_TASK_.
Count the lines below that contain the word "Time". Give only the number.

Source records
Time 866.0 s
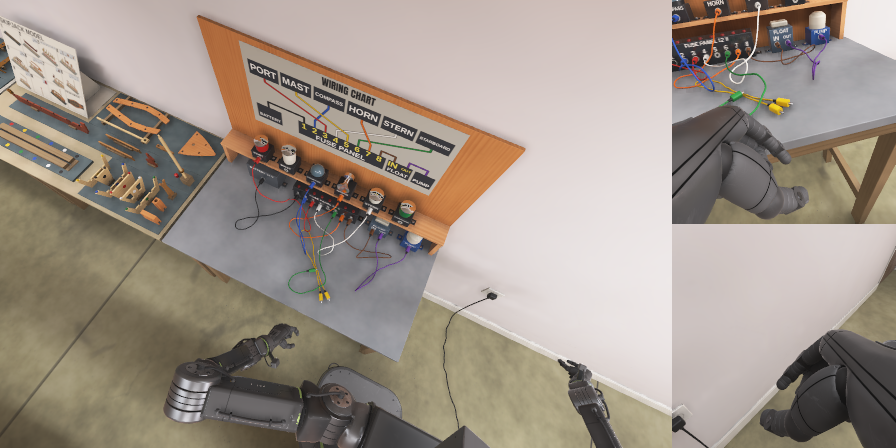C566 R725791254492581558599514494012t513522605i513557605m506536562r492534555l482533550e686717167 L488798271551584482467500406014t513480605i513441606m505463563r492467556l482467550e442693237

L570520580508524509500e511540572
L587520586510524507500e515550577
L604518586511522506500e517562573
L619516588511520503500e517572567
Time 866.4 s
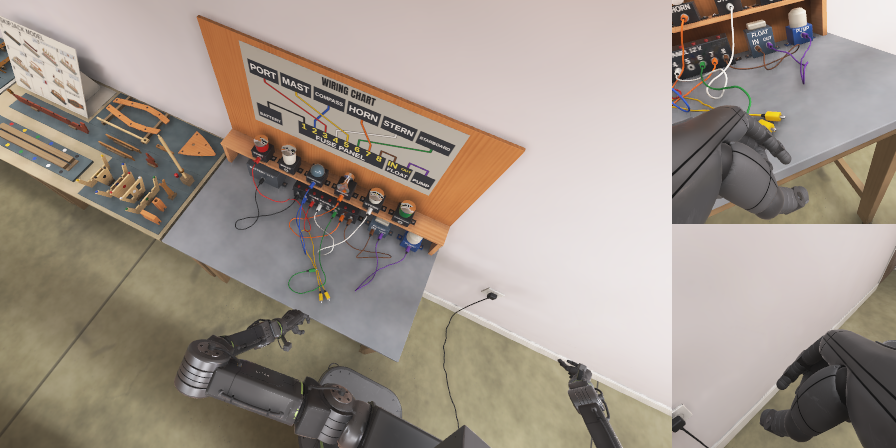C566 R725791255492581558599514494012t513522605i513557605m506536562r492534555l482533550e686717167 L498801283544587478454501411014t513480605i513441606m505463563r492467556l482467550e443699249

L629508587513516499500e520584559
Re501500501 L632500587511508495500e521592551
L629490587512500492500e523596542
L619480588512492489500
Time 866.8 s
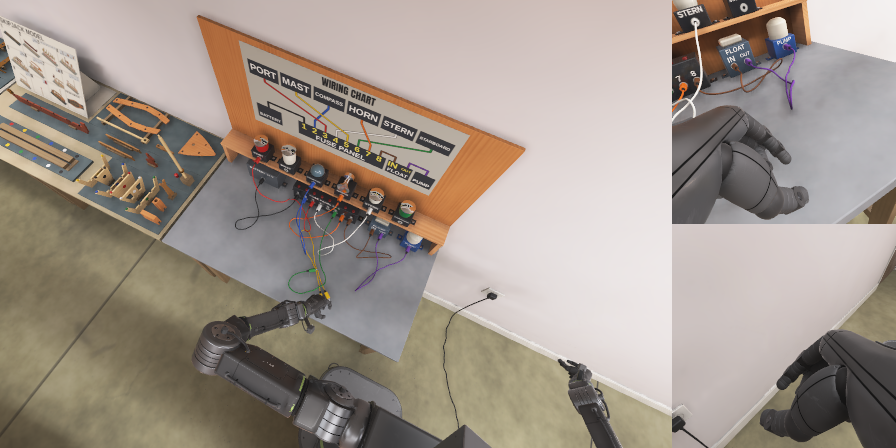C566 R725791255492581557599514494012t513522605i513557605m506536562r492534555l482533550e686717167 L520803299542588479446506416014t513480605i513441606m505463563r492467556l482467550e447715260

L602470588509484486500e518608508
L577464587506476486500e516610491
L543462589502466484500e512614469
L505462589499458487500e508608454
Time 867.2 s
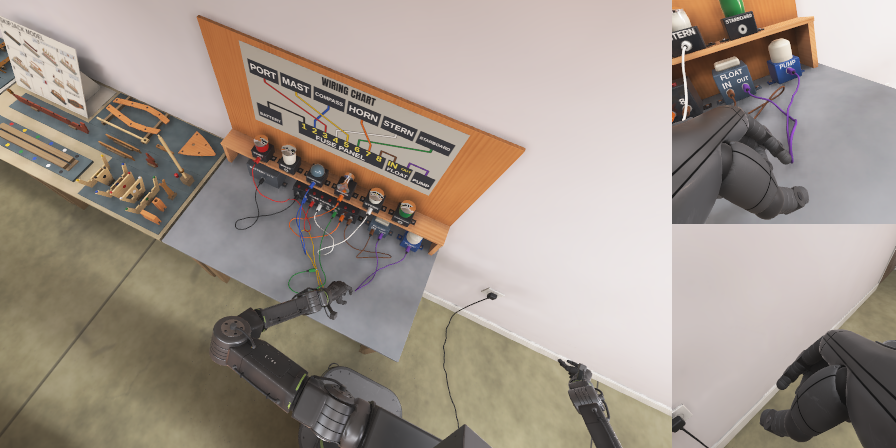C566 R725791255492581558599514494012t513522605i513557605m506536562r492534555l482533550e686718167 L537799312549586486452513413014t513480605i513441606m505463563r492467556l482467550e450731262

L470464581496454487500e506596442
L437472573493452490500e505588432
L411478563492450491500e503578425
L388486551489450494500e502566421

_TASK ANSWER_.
4